Piłkarze Sokoła Aleksandrów doznali wyjazdowej porażki z Polonią Warszawa 0:1 (0:1). Jedyny gol w tym meczu wpadł w pierwszej minucie.
To nie był dobry początek spotkania dla drużyny trenera Damiana Gamusa. Polonia potrzebowała niespełna minutę, by zdobyć gola po rożnym. Błąd defensywy wykorzystał Łukasz Piątek. Jeszcze w pierwszej połowie kontuzji doznał Jakub Kmita i musiał opuścić plac gry. W drugiej połowie wynik nie uległ zmianie, Sokół musiał po raz kolejny uznać wyższość rywali.

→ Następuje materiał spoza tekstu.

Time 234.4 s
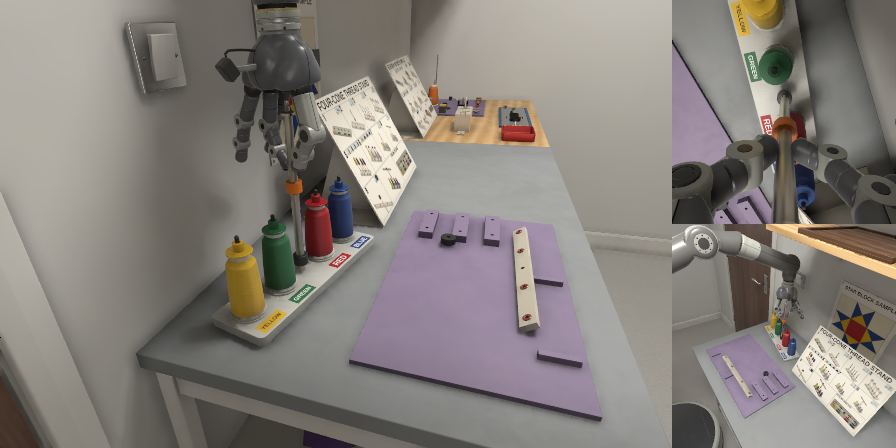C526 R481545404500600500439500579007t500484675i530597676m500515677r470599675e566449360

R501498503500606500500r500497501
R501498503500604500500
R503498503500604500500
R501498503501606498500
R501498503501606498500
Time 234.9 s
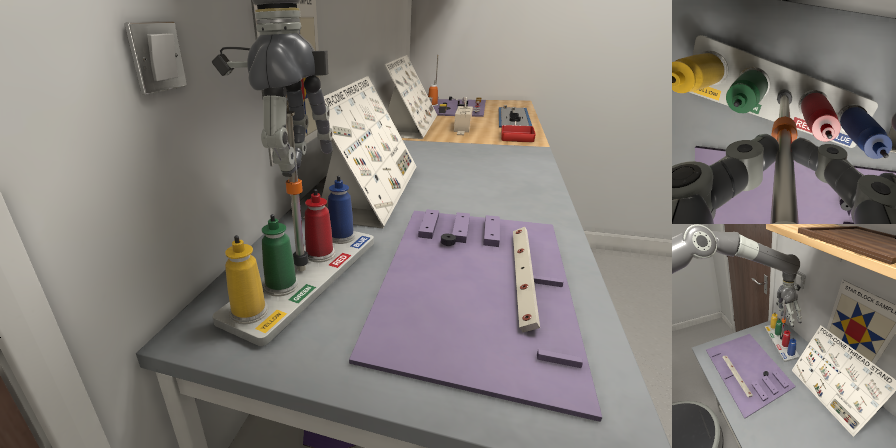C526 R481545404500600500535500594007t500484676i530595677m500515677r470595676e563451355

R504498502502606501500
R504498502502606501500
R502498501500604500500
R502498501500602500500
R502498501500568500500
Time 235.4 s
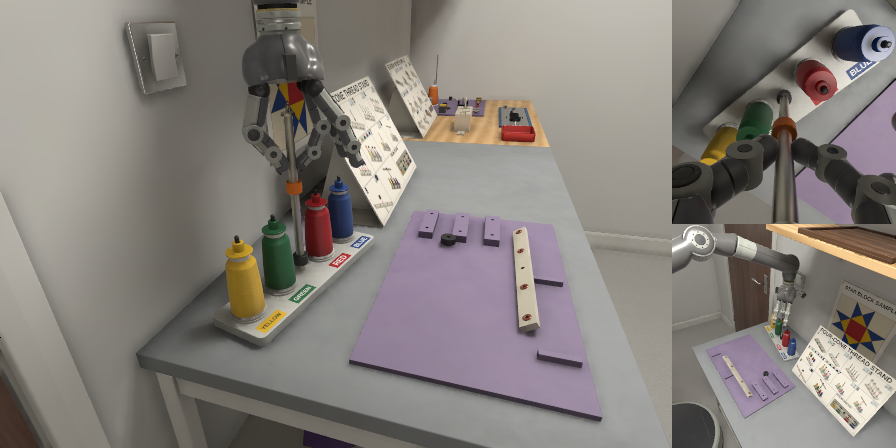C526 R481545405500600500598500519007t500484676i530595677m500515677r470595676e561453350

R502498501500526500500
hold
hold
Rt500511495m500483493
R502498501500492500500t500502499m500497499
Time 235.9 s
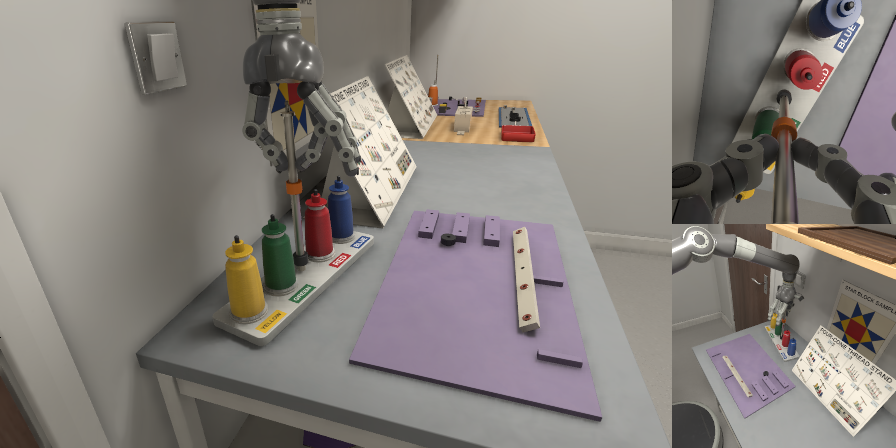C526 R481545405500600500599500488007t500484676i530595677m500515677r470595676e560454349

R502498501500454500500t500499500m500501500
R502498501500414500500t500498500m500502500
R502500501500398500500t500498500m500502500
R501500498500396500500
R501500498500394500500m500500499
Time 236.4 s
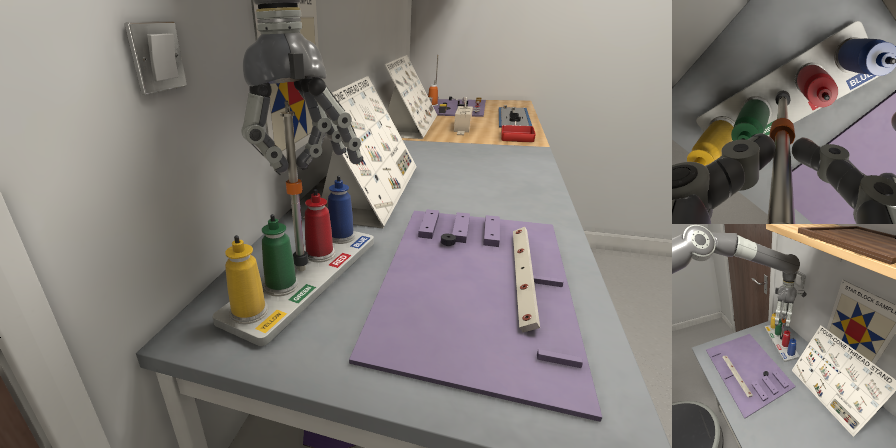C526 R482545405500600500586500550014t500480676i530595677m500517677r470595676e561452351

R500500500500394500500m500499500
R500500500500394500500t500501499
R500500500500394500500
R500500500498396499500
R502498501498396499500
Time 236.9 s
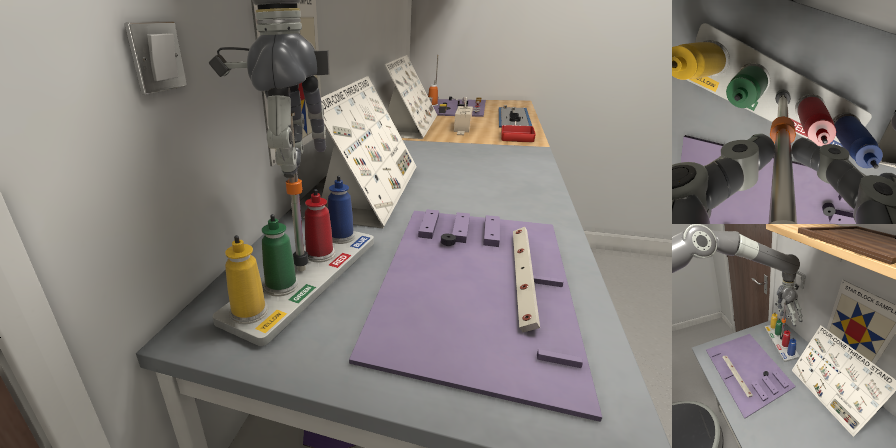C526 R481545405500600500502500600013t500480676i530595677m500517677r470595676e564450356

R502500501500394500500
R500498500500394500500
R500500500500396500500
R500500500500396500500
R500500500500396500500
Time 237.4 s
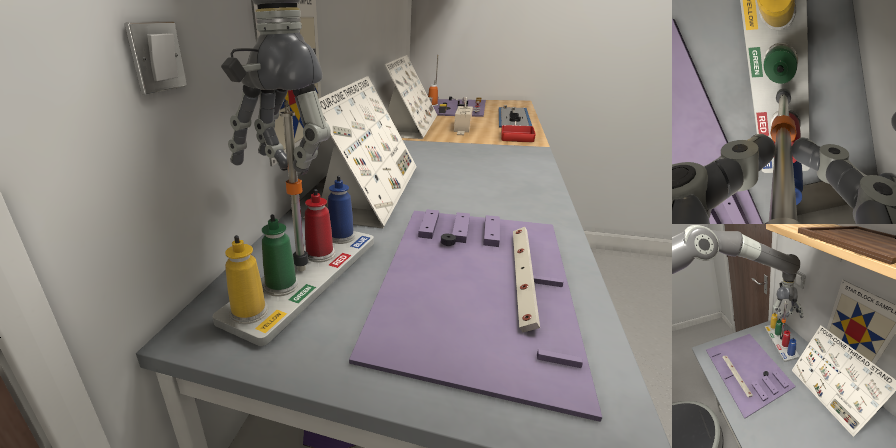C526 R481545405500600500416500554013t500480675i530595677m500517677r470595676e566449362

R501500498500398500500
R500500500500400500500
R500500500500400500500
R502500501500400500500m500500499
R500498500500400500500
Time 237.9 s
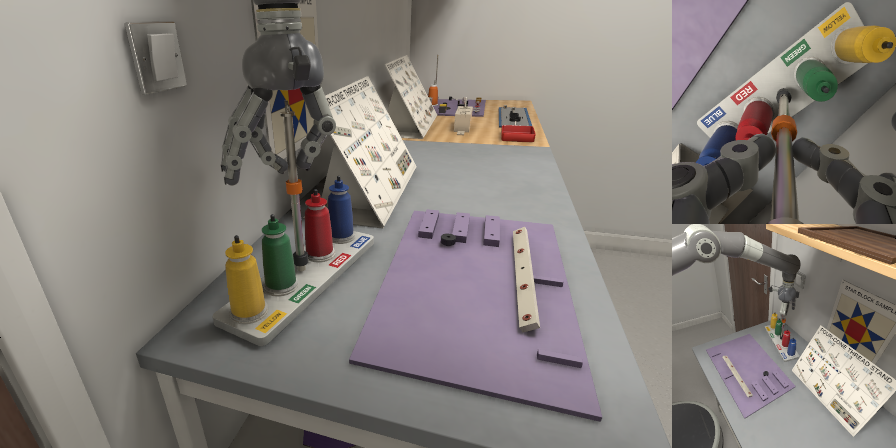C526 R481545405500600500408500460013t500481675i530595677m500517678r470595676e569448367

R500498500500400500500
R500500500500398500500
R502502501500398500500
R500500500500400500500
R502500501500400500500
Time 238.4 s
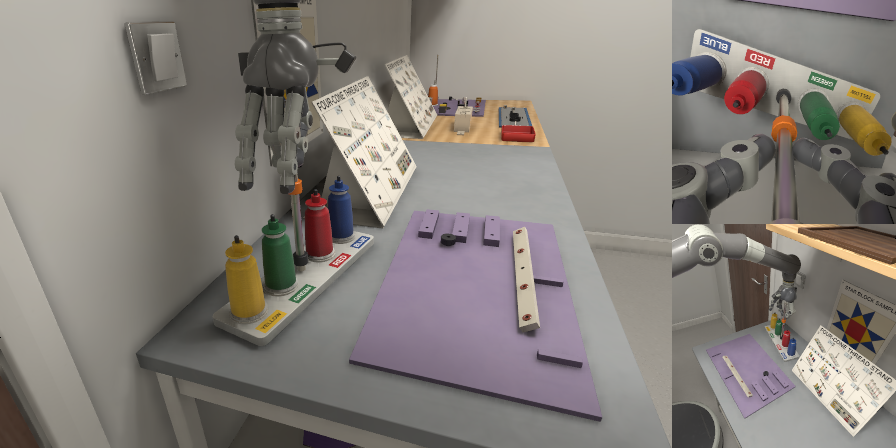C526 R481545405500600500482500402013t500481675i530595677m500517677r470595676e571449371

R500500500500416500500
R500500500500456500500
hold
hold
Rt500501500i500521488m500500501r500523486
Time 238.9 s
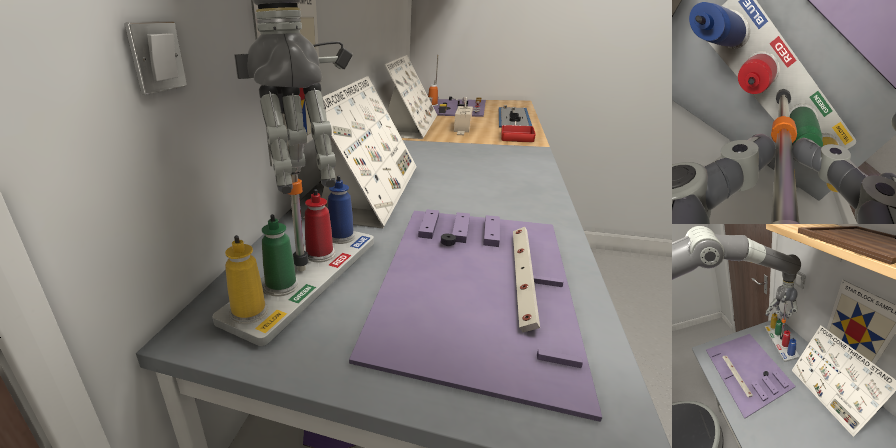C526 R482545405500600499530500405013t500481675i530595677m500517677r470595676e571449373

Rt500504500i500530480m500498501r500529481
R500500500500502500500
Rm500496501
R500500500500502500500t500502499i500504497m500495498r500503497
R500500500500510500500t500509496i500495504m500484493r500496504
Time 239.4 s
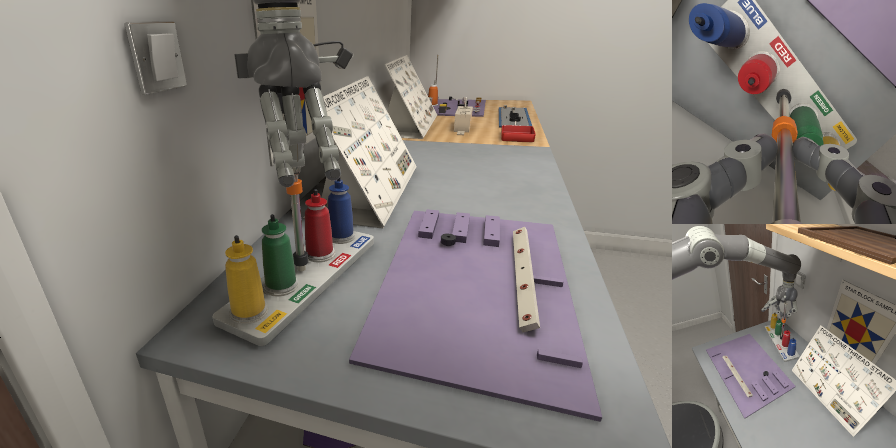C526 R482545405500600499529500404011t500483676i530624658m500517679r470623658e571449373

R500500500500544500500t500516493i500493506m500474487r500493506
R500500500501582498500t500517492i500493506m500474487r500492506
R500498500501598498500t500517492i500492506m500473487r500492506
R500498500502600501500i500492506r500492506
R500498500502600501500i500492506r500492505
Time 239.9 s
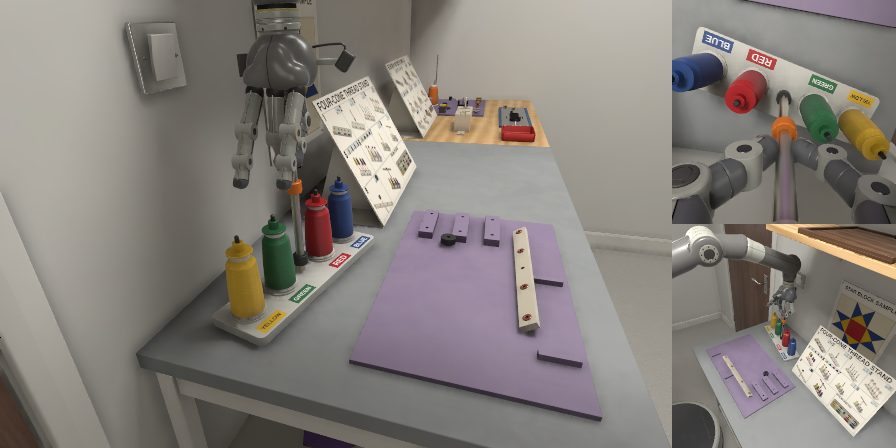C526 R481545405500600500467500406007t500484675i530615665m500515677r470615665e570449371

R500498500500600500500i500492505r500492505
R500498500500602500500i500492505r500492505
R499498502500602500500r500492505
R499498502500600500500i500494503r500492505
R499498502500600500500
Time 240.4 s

Niestety, ale sytuacja drużyny nie jest najlepsza i to jest chyba pora, aby troszkę się otrząsnąć. Sokół za chwilę może zamykać tabelę, a przed piłkarzami jeszcze wiele ligowych spotkań. Już w najbliższą niedzielę aleksandrowianie zmierzą się z Błonianką Błonie. Przy takim układzie tabeli niemal wszystkie drużyny są teoretycznie lepsze od zespołu trenera Damiana Gamusa. Wszyscy jednak liczą, że niedzielne spotkanie przełamie słabą postawę.
Polonia Warszawa – Sokół Aleksandrów 1:0 (1:0)
Bramka: 1. Piątek.
Sokół: Polit – Lis, Bartosiński, Woźniczak, Król (46. Zagórski) – Dubenkov (70. Przybycień), Sobociński (80. Tazbir), Dydak, Pękała (60. Góral) – Kmita (23. Dziuba), Kania.